The feds have finally approved Colorado's hemp plan, and Willie Nelson is pumped.
When the federal government legalized industrial hemp farming in 2018, the law doing so required that states approve hemp cultivation and create their own administrative programs. The Colorado Department of Agriculture had already started its own hemp-farming program in 2014, the year that legal recreational marijuana sales started in the state, but it still had to tweak its hemp-farming rules to conform with U.S. Department of Agriculture guidelines.
On August 10, Colorado Governor Jared Polis announced that the USDA had approved the CDA's tweaked hemp regulations, after more than a year of negotiating.
State officials, hemp farmers and businesses started poking the USDA several years ago, complaining about what they said were overly burdensome regulations. Among other things, hemp farmers and state lawmakers pushed back against the Drug Enforcement Administration's involvement in hemp testing, as well as rules demanding the destruction of any hemp that tested above the federal limit of 0.3 percent THC.
While the CDA's hemp plan doesn't eliminate the DEA's role — all state hemp farms will be required to be tested by DEA-certified labs by 2022 (around 35 percent of farms were randomly tested in 2020 under the CDA's preferred method) — the USDA will allow hemp that tests above 0.3 percent THC to be remediated for further use before destruction.
The USDA had rejected Colorado's first draft of proposed hemp rules in 2020, but during the announcement of the new rules, Polis and CDA commissioner Kate Greenberg called the compromise a win. Colorado's plan is a "model for the country," the governor said.

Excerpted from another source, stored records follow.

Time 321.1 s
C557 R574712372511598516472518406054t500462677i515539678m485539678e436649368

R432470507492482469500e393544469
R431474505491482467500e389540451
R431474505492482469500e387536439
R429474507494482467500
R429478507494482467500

"Hemp is a versatile crop, an economic engine that supports jobs and our agriculture industry. We look forward to seeing how hemp can be further developed for fuel, food and other uses while being a source of revenue for family farms," he added.
Even Willie Nelson got in on the congratulatory action. The country singer and cannabis entrepreneur, whose hemp company sources material from Colorado farms, sent an announcement to the CDA praising the news.
“Colorado should be proud of leading the charge for the hemp industry. There are many ways that this crop can benefit both small, family farmers and Americans in their everyday lives," Nelson said. "From textiles and feed to fuel and plastics, hemp is the answer."
Colorado had built an early lead in hemp production over the rest of the country, thanks to its farming head start, but some of that momentum waned in 2020. After reaching nearly 2,000 registered hemp farmers and over 84,000 registered acres in 2019, the numbers dropped to 981 registered hemp farmers and just over 36,000 registered acres last year, according to CDA data.
Polis has implemented tax incentives and business development programs to attract more hemp businesses to Colorado, but an over-supply of hemp and CBD — a popular derivative of hemp that has also tailed off in popularity — led the industry to depend more on companies that work with fibrous hemp, such as textile, grain and bioplastic products.
Last year, his administration unveiled a pilot program between Patagonia and the State of Colorado, with a San Luis Valley farm growing hemp for the outerwear company that will eventually become fabric.